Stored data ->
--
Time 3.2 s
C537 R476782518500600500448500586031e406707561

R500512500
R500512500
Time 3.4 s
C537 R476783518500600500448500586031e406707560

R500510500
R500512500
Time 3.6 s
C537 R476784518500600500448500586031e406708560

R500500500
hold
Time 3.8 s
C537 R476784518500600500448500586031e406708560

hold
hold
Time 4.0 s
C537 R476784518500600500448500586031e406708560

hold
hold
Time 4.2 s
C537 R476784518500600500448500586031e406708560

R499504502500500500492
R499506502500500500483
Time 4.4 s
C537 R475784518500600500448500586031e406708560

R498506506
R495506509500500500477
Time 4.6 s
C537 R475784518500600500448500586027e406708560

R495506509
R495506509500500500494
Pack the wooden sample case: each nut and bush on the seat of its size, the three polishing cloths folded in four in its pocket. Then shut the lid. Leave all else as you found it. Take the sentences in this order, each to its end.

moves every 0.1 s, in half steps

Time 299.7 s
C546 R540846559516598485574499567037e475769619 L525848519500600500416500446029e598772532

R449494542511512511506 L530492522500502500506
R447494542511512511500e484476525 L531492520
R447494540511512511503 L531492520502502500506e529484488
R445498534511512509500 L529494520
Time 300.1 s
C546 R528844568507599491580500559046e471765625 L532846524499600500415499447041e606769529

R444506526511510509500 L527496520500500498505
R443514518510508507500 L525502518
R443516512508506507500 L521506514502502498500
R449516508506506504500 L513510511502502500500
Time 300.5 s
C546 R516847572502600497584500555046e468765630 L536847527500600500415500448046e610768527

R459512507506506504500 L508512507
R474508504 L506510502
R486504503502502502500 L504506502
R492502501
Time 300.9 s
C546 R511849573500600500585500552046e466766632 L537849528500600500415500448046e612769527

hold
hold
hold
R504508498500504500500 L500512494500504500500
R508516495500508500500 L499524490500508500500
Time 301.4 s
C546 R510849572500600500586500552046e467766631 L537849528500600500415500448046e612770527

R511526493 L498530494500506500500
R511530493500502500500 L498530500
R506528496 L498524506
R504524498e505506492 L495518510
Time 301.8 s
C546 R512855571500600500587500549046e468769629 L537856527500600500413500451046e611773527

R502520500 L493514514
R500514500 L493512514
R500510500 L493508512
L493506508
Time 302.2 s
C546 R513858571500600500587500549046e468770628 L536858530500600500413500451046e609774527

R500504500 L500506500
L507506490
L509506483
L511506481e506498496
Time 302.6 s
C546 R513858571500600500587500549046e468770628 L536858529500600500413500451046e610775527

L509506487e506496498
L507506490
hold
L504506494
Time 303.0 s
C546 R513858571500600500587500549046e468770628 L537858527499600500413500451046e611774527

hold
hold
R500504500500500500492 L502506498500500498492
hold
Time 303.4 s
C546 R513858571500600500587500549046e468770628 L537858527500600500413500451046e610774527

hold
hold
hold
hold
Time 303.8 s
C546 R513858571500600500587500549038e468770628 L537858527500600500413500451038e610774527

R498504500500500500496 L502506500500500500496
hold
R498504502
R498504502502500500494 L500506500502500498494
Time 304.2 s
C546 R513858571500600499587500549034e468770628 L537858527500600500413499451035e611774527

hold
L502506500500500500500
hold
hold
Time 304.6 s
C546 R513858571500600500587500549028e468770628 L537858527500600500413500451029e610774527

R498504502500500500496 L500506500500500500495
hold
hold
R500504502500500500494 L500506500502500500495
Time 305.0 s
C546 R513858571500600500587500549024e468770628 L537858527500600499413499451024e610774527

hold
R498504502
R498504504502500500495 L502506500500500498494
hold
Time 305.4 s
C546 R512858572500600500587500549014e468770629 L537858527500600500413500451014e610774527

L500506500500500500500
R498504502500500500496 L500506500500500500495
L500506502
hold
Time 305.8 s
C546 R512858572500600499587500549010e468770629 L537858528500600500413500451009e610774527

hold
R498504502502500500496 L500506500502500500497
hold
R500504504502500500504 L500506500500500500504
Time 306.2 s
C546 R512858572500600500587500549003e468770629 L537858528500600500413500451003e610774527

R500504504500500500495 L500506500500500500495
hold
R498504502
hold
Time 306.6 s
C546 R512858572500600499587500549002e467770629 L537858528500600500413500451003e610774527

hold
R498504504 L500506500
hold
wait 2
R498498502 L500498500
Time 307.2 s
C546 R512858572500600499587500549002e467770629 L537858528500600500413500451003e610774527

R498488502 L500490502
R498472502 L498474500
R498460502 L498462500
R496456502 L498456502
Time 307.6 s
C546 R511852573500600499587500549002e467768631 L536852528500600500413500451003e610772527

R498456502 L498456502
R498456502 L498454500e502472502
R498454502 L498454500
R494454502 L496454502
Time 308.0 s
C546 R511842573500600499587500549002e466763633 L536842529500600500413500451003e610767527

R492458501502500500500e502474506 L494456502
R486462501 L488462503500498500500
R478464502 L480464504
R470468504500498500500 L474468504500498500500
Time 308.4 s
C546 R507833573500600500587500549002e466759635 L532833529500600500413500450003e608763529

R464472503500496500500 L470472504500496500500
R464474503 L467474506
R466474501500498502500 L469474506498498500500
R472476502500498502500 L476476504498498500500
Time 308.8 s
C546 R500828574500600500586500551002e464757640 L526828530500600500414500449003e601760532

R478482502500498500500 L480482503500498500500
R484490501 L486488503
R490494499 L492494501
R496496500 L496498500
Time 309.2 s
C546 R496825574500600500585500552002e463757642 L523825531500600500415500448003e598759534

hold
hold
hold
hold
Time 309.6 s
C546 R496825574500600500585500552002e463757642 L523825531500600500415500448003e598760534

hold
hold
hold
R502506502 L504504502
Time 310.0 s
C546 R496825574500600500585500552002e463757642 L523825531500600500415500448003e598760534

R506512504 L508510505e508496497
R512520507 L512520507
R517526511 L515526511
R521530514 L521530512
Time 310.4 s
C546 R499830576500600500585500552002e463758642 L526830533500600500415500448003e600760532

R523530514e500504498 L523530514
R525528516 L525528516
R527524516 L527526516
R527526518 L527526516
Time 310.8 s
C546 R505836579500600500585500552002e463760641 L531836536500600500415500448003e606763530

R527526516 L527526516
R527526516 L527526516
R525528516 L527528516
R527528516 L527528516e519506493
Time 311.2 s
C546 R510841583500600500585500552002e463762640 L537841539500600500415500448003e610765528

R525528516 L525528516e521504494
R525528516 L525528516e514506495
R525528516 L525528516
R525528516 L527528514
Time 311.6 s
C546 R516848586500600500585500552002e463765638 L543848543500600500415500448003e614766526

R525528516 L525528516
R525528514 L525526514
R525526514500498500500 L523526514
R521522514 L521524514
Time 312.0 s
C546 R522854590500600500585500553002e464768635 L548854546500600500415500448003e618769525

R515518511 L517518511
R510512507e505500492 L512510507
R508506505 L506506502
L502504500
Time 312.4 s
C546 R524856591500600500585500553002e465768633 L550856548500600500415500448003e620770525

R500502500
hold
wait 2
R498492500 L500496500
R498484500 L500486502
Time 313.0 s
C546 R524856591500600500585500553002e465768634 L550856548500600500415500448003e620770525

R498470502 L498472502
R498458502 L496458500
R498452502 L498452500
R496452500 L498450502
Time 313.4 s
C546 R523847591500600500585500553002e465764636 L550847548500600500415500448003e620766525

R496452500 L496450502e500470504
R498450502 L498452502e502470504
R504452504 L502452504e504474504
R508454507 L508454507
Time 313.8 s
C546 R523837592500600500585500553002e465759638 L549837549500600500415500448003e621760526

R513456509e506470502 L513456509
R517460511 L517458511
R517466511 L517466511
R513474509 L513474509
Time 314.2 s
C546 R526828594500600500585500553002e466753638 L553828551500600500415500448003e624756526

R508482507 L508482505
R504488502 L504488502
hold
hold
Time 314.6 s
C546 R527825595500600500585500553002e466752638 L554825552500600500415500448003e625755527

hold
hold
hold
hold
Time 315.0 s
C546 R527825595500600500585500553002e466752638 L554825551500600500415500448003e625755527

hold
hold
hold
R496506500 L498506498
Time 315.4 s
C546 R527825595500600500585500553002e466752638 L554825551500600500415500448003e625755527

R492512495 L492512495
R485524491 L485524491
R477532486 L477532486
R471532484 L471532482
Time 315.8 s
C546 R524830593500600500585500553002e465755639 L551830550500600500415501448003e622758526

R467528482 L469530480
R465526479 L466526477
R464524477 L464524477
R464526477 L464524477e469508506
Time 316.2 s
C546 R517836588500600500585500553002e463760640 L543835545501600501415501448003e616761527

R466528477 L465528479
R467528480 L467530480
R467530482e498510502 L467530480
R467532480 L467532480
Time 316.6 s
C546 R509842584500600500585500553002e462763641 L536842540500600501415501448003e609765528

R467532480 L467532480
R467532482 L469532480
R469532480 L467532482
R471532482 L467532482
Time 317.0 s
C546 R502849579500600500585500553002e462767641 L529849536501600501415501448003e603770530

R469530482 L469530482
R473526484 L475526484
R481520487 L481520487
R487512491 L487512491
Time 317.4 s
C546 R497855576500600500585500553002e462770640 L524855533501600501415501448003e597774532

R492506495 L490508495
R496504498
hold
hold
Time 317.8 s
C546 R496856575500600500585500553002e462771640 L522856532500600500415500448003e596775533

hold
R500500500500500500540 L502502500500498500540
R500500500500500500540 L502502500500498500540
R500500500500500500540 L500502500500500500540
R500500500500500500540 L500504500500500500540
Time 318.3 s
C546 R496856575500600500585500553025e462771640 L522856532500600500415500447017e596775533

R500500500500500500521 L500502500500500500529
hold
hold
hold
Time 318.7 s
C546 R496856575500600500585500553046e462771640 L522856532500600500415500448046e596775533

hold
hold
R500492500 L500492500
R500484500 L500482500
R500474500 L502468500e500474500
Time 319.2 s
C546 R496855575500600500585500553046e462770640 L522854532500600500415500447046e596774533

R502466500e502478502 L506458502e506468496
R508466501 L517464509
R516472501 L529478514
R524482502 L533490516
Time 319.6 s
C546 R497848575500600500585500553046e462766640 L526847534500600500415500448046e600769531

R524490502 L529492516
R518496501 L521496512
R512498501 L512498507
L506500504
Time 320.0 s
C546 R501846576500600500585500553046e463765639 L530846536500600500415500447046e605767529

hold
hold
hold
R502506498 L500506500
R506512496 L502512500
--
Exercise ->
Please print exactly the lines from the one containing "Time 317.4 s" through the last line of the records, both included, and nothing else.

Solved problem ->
Time 317.4 s
C546 R497855576500600500585500553002e462770640 L524855533501600501415501448003e597774532

R492506495 L490508495
R496504498
hold
hold
Time 317.8 s
C546 R496856575500600500585500553002e462771640 L522856532500600500415500448003e596775533

hold
R500500500500500500540 L502502500500498500540
R500500500500500500540 L502502500500498500540
R500500500500500500540 L500502500500500500540
R500500500500500500540 L500504500500500500540
Time 318.3 s
C546 R496856575500600500585500553025e462771640 L522856532500600500415500447017e596775533

R500500500500500500521 L500502500500500500529
hold
hold
hold
Time 318.7 s
C546 R496856575500600500585500553046e462771640 L522856532500600500415500448046e596775533

hold
hold
R500492500 L500492500
R500484500 L500482500
R500474500 L502468500e500474500
Time 319.2 s
C546 R496855575500600500585500553046e462770640 L522854532500600500415500447046e596774533

R502466500e502478502 L506458502e506468496
R508466501 L517464509
R516472501 L529478514
R524482502 L533490516
Time 319.6 s
C546 R497848575500600500585500553046e462766640 L526847534500600500415500448046e600769531

R524490502 L529492516
R518496501 L521496512
R512498501 L512498507
L506500504
Time 320.0 s
C546 R501846576500600500585500553046e463765639 L530846536500600500415500447046e605767529

hold
hold
hold
R502506498 L500506500
R506512496 L502512500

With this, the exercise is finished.